Marico Navigates Q3 with Demand Strength and Margin Tailwinds
Marico Ltd. provided an optimistic operational update for its third quarter ending December 2025-26 (Q3FY26), highlighting steady consumer demand and strong prospects for margin expansion. The fast-moving consumer goods (FMCG) sector is showing resilience, with Marico leveraging this trend through continued investment in brand building and portfolio diversification.
Margin Improvement on the Horizon
The company anticipates a sequential improvement in gross margins, having found a bottom in Q2FY26. This recovery is largely driven by easing inflation and a significant correction in copra prices, which have fallen by approximately 30% from their peak. Lower goods and services tax (GST) rates further contribute to margin enhancement. Vegetable oil prices remain elevated, but declines in crude oil derivatives offer some relief.

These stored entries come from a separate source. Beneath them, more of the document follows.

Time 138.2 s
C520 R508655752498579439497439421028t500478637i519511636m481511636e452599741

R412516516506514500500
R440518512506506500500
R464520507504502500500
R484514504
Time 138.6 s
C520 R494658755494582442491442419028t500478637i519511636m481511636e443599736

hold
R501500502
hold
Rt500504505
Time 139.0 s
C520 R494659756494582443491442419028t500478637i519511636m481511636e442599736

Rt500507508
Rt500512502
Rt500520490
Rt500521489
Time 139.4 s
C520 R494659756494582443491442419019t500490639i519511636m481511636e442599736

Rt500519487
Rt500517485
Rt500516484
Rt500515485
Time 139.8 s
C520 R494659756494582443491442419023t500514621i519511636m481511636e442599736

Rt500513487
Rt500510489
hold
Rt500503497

Robust Growth Across Segments
Marico projects Q3FY26 revenue growth in the high twenties year-on-year (Y-o-Y), supported by domestic volume growth in the high single digits. While Parachute coconut oil volumes saw a marginal dip, price hikes compensated, driving revenue up an estimated 55-60%. Value-added hair oils (VAHO) delivered robust growth in the twenties, particularly in mid-premium segments, benefiting from GST rationalization. Premium personal care (PPC) and digital-first brands also outperformed expectations, with Foods poised for higher growth in the coming six months.

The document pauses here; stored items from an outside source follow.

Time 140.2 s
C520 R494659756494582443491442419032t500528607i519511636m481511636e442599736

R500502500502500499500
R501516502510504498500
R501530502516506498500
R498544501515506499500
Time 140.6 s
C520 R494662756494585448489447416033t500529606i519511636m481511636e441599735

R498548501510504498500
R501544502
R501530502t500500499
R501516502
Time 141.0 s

International Business Outperforms
Marico's international operations demonstrated strong momentum, posting early-twenties constant currency growth. Bangladesh provided a positive surprise, and Vietnam and South Africa achieved double-digit growth. This segment contributes 25% of consolidated sales and is expected to sustain its strong performance.

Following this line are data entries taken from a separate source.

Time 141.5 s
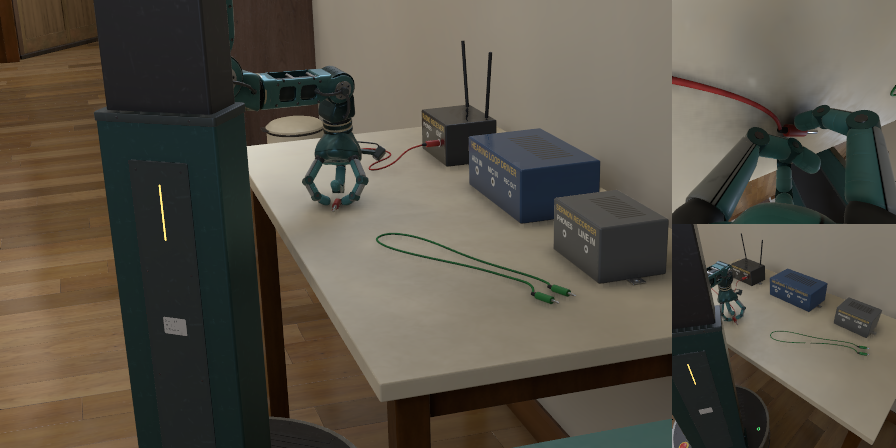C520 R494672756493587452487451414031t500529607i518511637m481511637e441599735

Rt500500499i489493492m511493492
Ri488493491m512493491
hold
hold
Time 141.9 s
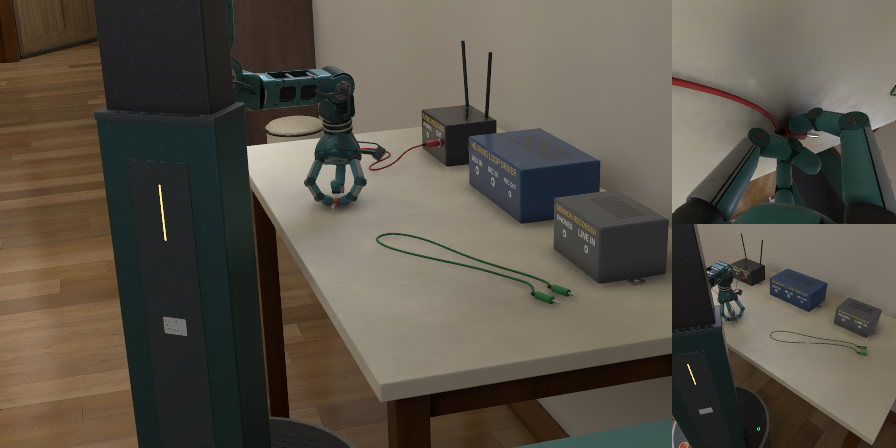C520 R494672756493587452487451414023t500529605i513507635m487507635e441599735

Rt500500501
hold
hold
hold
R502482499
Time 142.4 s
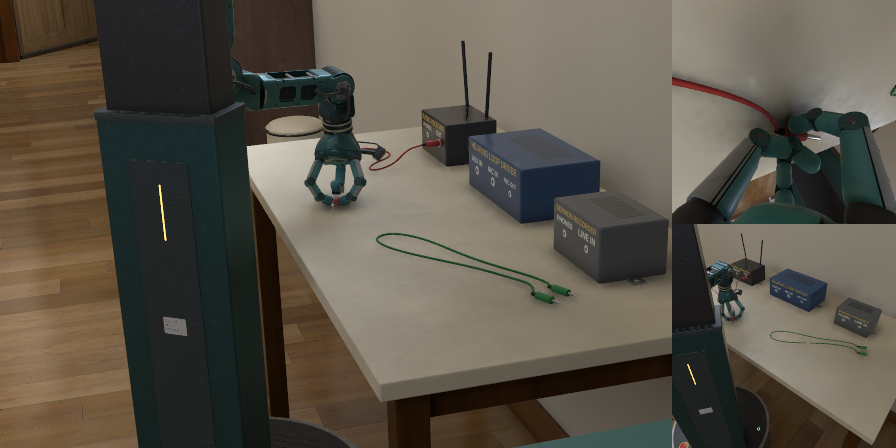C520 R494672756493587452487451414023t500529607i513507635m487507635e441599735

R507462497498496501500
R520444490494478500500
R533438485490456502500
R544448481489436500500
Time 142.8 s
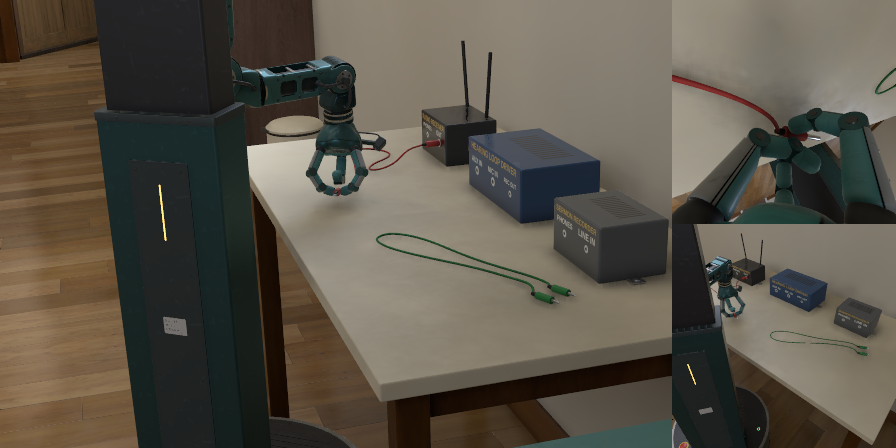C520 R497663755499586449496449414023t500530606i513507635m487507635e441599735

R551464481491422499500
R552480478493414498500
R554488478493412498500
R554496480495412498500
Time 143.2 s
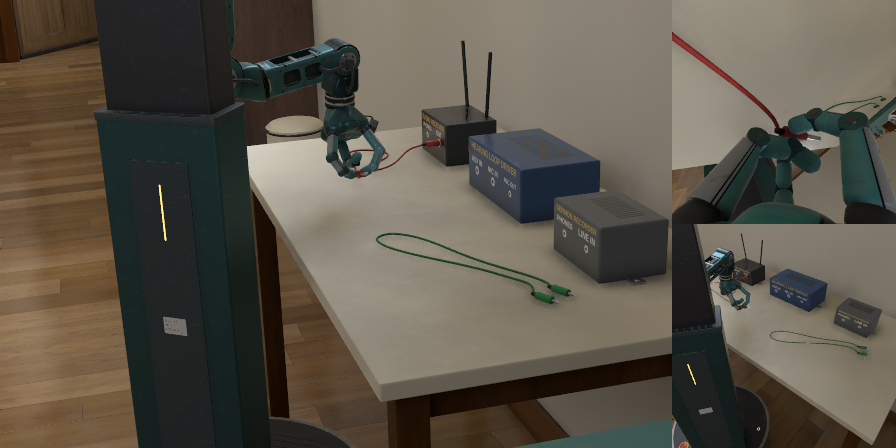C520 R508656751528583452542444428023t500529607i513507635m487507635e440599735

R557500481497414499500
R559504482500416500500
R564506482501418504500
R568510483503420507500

Profitability and Future Outlook
Operating profit growth is forecast to reach double digits Y-o-Y, meeting company guidance and marking a recovery from the mid-single-digit growth in the first half of FY26. Margin expansion opportunities exist in Foods, digital-to-consumer (D2C) channels, and the high-margin VAHO business. Marico remains on track to achieve its full-year revenue guidance of above 25% Y-o-Y.
Valuation Concerns Linger
Analysts are aligning with consensus estimates of 27-28% Y-o-Y consolidated sales growth for Q3FY26, with India volume growth around 7.5%. Operating and net profit are expected to grow by 10-11% Y-o-Y. The company maintains its ambition to double FY25 sales to ₹20,000 crore within five years. However, Marico's high valuation is a key monitorable; any misses could trigger significant selling pressure. Performance of new portfolios and potential volume compression due to price hikes will also be closely watched.